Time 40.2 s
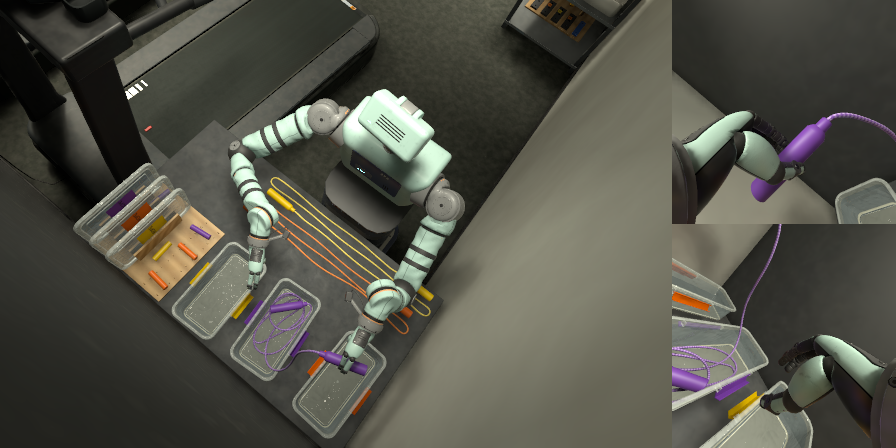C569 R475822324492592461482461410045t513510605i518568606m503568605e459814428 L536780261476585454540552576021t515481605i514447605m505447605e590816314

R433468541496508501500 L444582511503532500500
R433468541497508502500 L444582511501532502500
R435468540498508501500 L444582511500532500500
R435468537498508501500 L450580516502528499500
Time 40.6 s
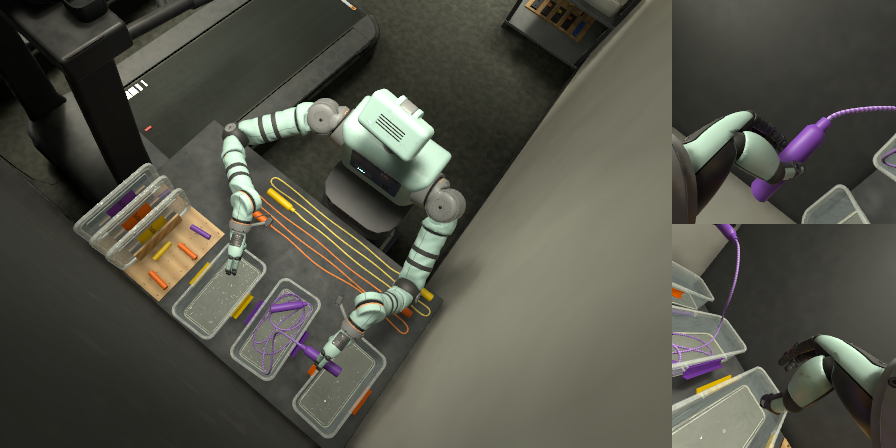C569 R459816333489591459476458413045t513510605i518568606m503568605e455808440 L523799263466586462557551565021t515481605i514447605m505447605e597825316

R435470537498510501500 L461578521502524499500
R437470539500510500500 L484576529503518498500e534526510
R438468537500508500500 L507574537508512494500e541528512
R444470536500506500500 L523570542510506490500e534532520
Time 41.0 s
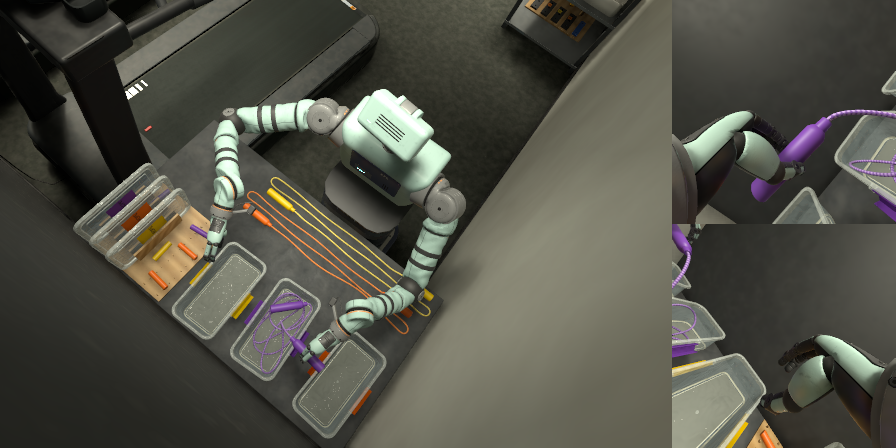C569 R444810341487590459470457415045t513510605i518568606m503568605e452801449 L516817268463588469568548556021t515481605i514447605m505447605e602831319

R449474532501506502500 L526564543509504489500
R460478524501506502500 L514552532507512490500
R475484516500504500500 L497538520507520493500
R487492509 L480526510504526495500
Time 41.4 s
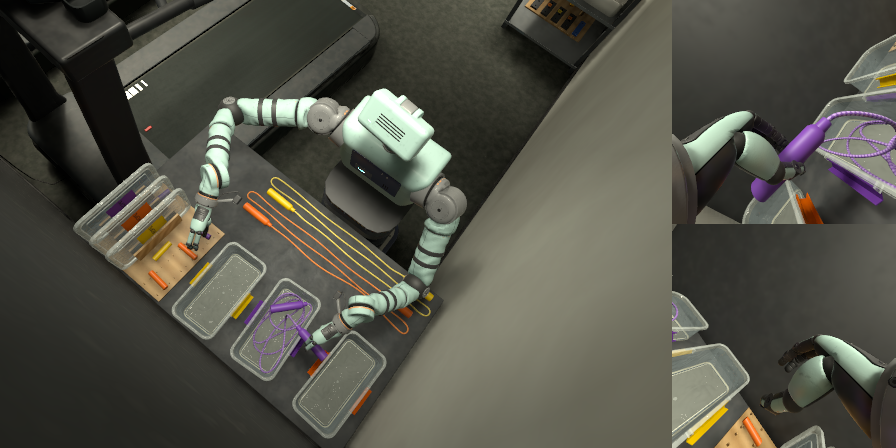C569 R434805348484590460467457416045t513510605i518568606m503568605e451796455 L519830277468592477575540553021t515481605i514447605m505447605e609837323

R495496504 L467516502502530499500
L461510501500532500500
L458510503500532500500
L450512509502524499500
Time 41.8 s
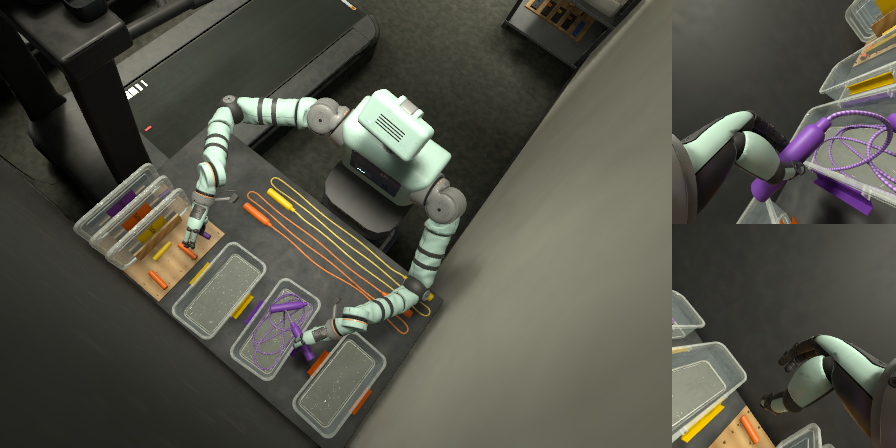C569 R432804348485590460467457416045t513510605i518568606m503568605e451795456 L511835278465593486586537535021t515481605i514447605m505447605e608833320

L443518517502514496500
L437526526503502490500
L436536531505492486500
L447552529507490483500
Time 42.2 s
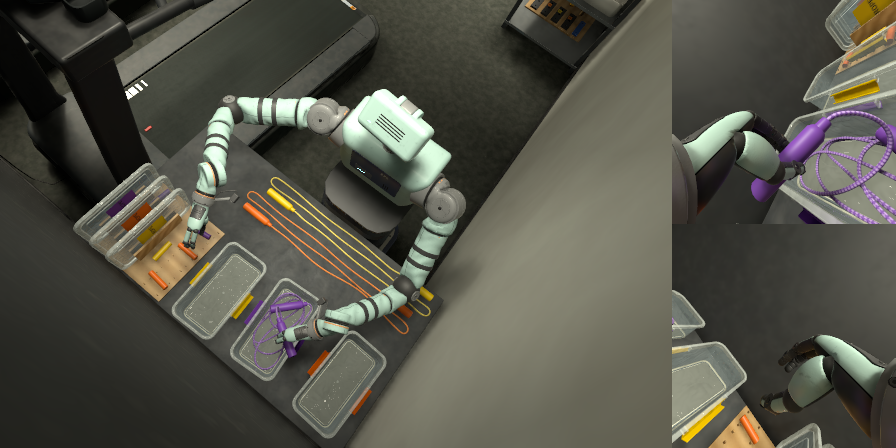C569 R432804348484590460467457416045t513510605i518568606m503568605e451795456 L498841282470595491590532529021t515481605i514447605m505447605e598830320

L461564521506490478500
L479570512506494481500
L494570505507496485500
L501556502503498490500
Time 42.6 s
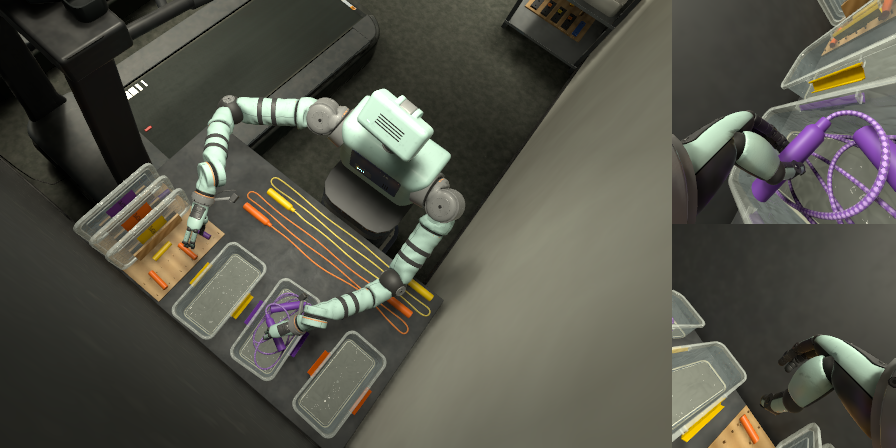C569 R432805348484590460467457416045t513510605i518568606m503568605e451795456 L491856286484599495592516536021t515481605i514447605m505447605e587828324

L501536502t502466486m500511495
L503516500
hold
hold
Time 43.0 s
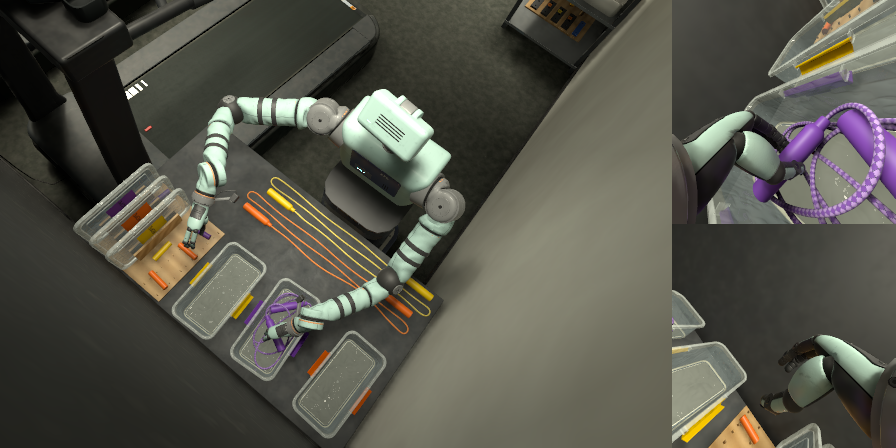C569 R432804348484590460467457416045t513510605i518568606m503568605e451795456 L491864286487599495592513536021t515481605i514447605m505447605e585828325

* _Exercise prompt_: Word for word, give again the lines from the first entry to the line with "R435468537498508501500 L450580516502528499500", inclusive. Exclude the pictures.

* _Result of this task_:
Time 40.2 s
C569 R475822324492592461482461410045t513510605i518568606m503568605e459814428 L536780261476585454540552576021t515481605i514447605m505447605e590816314

R433468541496508501500 L444582511503532500500
R433468541497508502500 L444582511501532502500
R435468540498508501500 L444582511500532500500
R435468537498508501500 L450580516502528499500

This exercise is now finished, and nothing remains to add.